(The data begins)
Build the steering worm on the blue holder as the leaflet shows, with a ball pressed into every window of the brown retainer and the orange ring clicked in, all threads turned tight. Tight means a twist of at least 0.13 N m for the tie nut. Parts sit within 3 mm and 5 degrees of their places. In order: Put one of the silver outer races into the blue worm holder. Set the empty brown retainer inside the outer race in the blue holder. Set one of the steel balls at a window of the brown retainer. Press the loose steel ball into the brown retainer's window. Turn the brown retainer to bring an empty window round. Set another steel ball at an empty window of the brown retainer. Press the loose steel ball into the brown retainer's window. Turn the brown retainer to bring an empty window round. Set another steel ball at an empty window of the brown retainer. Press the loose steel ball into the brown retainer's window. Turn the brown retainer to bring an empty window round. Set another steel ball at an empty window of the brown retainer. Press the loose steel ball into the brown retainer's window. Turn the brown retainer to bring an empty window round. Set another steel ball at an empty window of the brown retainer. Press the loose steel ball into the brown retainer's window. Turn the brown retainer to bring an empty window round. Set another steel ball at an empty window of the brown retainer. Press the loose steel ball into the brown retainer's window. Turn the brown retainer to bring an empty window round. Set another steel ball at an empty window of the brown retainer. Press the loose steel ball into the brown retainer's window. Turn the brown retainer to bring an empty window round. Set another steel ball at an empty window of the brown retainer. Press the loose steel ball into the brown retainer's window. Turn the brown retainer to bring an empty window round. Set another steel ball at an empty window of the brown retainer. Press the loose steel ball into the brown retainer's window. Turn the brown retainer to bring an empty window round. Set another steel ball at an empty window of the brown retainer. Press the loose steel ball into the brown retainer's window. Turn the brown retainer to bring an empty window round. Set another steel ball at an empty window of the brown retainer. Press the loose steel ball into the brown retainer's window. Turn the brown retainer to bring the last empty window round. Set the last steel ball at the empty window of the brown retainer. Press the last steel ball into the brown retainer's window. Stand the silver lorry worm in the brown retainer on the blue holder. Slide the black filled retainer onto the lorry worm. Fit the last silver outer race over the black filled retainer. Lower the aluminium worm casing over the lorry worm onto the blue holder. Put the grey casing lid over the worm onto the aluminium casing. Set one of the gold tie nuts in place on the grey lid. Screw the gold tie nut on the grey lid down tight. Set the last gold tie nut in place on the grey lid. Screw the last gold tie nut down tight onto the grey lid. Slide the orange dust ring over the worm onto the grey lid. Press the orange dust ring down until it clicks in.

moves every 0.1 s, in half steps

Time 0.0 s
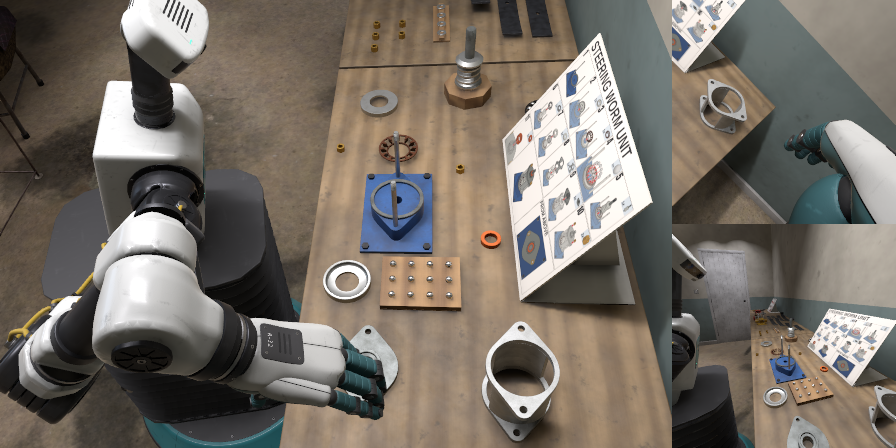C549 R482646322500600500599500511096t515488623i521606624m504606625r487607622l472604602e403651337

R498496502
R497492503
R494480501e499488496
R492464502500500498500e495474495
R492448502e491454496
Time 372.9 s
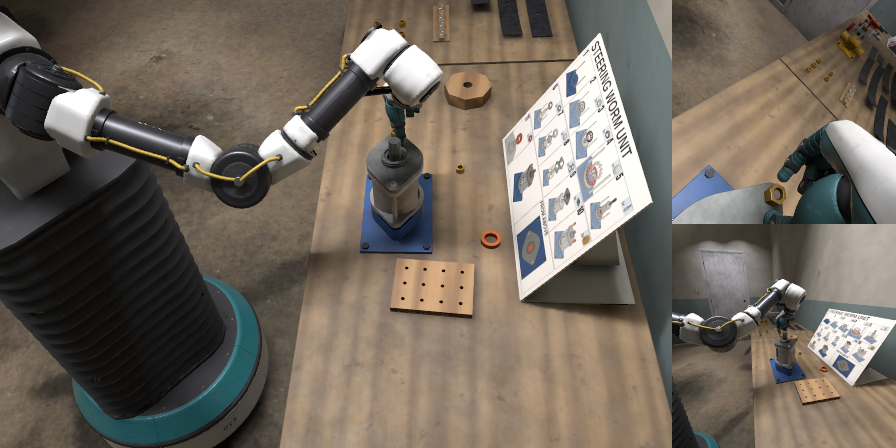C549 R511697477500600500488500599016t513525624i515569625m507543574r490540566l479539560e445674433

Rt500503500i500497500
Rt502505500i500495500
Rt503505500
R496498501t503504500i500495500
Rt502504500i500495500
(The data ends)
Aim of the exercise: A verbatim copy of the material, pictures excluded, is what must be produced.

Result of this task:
Build the steering worm on the blue holder as the leaflet shows, with a ball pressed into every window of the brown retainer and the orange ring clicked in, all threads turned tight. Tight means a twist of at least 0.13 N m for the tie nut. Parts sit within 3 mm and 5 degrees of their places. In order: Put one of the silver outer races into the blue worm holder. Set the empty brown retainer inside the outer race in the blue holder. Set one of the steel balls at a window of the brown retainer. Press the loose steel ball into the brown retainer's window. Turn the brown retainer to bring an empty window round. Set another steel ball at an empty window of the brown retainer. Press the loose steel ball into the brown retainer's window. Turn the brown retainer to bring an empty window round. Set another steel ball at an empty window of the brown retainer. Press the loose steel ball into the brown retainer's window. Turn the brown retainer to bring an empty window round. Set another steel ball at an empty window of the brown retainer. Press the loose steel ball into the brown retainer's window. Turn the brown retainer to bring an empty window round. Set another steel ball at an empty window of the brown retainer. Press the loose steel ball into the brown retainer's window. Turn the brown retainer to bring an empty window round. Set another steel ball at an empty window of the brown retainer. Press the loose steel ball into the brown retainer's window. Turn the brown retainer to bring an empty window round. Set another steel ball at an empty window of the brown retainer. Press the loose steel ball into the brown retainer's window. Turn the brown retainer to bring an empty window round. Set another steel ball at an empty window of the brown retainer. Press the loose steel ball into the brown retainer's window. Turn the brown retainer to bring an empty window round. Set another steel ball at an empty window of the brown retainer. Press the loose steel ball into the brown retainer's window. Turn the brown retainer to bring an empty window round. Set another steel ball at an empty window of the brown retainer. Press the loose steel ball into the brown retainer's window. Turn the brown retainer to bring an empty window round. Set another steel ball at an empty window of the brown retainer. Press the loose steel ball into the brown retainer's window. Turn the brown retainer to bring the last empty window round. Set the last steel ball at the empty window of the brown retainer. Press the last steel ball into the brown retainer's window. Stand the silver lorry worm in the brown retainer on the blue holder. Slide the black filled retainer onto the lorry worm. Fit the last silver outer race over the black filled retainer. Lower the aluminium worm casing over the lorry worm onto the blue holder. Put the grey casing lid over the worm onto the aluminium casing. Set one of the gold tie nuts in place on the grey lid. Screw the gold tie nut on the grey lid down tight. Set the last gold tie nut in place on the grey lid. Screw the last gold tie nut down tight onto the grey lid. Slide the orange dust ring over the worm onto the grey lid. Press the orange dust ring down until it clicks in.

moves every 0.1 s, in half steps

Time 0.0 s
C549 R482646322500600500599500511096t515488623i521606624m504606625r487607622l472604602e403651337

R498496502
R497492503
R494480501e499488496
R492464502500500498500e495474495
R492448502e491454496
Time 372.9 s
C549 R511697477500600500488500599016t513525624i515569625m507543574r490540566l479539560e445674433

Rt500503500i500497500
Rt502505500i500495500
Rt503505500
R496498501t503504500i500495500
Rt502504500i500495500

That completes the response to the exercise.